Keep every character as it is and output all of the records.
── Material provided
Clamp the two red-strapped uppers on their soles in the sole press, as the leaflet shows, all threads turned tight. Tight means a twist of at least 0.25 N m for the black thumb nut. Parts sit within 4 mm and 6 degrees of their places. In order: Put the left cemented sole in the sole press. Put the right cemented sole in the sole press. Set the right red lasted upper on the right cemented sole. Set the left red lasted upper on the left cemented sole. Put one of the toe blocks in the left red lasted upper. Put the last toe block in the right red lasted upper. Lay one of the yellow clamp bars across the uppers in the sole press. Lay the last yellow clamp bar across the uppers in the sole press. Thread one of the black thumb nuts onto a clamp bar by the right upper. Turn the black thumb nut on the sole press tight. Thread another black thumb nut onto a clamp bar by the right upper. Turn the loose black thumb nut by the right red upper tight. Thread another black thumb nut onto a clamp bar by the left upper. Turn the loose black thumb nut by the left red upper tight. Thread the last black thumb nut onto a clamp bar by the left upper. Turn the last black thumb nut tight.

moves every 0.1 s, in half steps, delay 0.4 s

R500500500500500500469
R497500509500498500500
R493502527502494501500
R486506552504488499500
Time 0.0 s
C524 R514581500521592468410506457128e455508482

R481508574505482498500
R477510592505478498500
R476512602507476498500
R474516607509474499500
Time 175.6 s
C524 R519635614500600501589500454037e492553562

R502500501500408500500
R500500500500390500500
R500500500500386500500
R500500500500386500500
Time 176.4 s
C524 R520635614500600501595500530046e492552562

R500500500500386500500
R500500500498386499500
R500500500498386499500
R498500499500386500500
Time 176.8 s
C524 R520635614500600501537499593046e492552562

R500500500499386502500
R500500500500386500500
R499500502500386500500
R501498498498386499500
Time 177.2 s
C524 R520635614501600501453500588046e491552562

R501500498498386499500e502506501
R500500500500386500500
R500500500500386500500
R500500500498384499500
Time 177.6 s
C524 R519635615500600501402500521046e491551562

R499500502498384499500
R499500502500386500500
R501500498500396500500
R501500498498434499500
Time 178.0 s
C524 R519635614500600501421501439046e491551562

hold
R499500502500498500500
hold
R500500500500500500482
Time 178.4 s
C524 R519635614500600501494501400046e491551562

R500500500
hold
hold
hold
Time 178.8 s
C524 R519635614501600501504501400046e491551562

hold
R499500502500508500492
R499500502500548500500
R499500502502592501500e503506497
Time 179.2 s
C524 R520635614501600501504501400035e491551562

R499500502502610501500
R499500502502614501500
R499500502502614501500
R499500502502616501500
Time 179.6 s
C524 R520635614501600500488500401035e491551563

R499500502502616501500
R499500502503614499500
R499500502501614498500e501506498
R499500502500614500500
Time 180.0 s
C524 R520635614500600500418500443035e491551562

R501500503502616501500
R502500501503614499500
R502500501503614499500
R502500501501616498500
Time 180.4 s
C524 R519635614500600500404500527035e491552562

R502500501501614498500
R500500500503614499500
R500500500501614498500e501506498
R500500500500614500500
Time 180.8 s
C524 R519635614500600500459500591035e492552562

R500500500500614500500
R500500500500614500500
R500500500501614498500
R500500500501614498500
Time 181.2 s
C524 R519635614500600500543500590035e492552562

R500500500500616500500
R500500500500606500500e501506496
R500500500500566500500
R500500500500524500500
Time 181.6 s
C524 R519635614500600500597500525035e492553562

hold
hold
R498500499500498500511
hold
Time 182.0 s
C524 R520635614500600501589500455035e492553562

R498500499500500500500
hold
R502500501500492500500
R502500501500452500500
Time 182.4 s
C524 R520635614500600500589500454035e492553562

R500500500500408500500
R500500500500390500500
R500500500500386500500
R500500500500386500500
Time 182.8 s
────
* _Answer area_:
Clamp the two red-strapped uppers on their soles in the sole press, as the leaflet shows, all threads turned tight. Tight means a twist of at least 0.25 N m for the black thumb nut. Parts sit within 4 mm and 6 degrees of their places. In order: Put the left cemented sole in the sole press. Put the right cemented sole in the sole press. Set the right red lasted upper on the right cemented sole. Set the left red lasted upper on the left cemented sole. Put one of the toe blocks in the left red lasted upper. Put the last toe block in the right red lasted upper. Lay one of the yellow clamp bars across the uppers in the sole press. Lay the last yellow clamp bar across the uppers in the sole press. Thread one of the black thumb nuts onto a clamp bar by the right upper. Turn the black thumb nut on the sole press tight. Thread another black thumb nut onto a clamp bar by the right upper. Turn the loose black thumb nut by the right red upper tight. Thread another black thumb nut onto a clamp bar by the left upper. Turn the loose black thumb nut by the left red upper tight. Thread the last black thumb nut onto a clamp bar by the left upper. Turn the last black thumb nut tight.

moves every 0.1 s, in half steps, delay 0.4 s

R500500500500500500469
R497500509500498500500
R493502527502494501500
R486506552504488499500
Time 0.0 s
C524 R514581500521592468410506457128e455508482

R481508574505482498500
R477510592505478498500
R476512602507476498500
R474516607509474499500
Time 175.6 s
C524 R519635614500600501589500454037e492553562

R502500501500408500500
R500500500500390500500
R500500500500386500500
R500500500500386500500
Time 176.4 s
C524 R520635614500600501595500530046e492552562

R500500500500386500500
R500500500498386499500
R500500500498386499500
R498500499500386500500
Time 176.8 s
C524 R520635614500600501537499593046e492552562

R500500500499386502500
R500500500500386500500
R499500502500386500500
R501498498498386499500
Time 177.2 s
C524 R520635614501600501453500588046e491552562

R501500498498386499500e502506501
R500500500500386500500
R500500500500386500500
R500500500498384499500
Time 177.6 s
C524 R519635615500600501402500521046e491551562

R499500502498384499500
R499500502500386500500
R501500498500396500500
R501500498498434499500
Time 178.0 s
C524 R519635614500600501421501439046e491551562

hold
R499500502500498500500
hold
R500500500500500500482
Time 178.4 s
C524 R519635614500600501494501400046e491551562

R500500500
hold
hold
hold
Time 178.8 s
C524 R519635614501600501504501400046e491551562

hold
R499500502500508500492
R499500502500548500500
R499500502502592501500e503506497
Time 179.2 s
C524 R520635614501600501504501400035e491551562

R499500502502610501500
R499500502502614501500
R499500502502614501500
R499500502502616501500
Time 179.6 s
C524 R520635614501600500488500401035e491551563

R499500502502616501500
R499500502503614499500
R499500502501614498500e501506498
R499500502500614500500
Time 180.0 s
C524 R520635614500600500418500443035e491551562

R501500503502616501500
R502500501503614499500
R502500501503614499500
R502500501501616498500
Time 180.4 s
C524 R519635614500600500404500527035e491552562

R502500501501614498500
R500500500503614499500
R500500500501614498500e501506498
R500500500500614500500
Time 180.8 s
C524 R519635614500600500459500591035e492552562

R500500500500614500500
R500500500500614500500
R500500500501614498500
R500500500501614498500
Time 181.2 s
C524 R519635614500600500543500590035e492552562

R500500500500616500500
R500500500500606500500e501506496
R500500500500566500500
R500500500500524500500
Time 181.6 s
C524 R519635614500600500597500525035e492553562

hold
hold
R498500499500498500511
hold
Time 182.0 s
C524 R520635614500600501589500455035e492553562

R498500499500500500500
hold
R502500501500492500500
R502500501500452500500
Time 182.4 s
C524 R520635614500600500589500454035e492553562

R500500500500408500500
R500500500500390500500
R500500500500386500500
R500500500500386500500
Time 182.8 s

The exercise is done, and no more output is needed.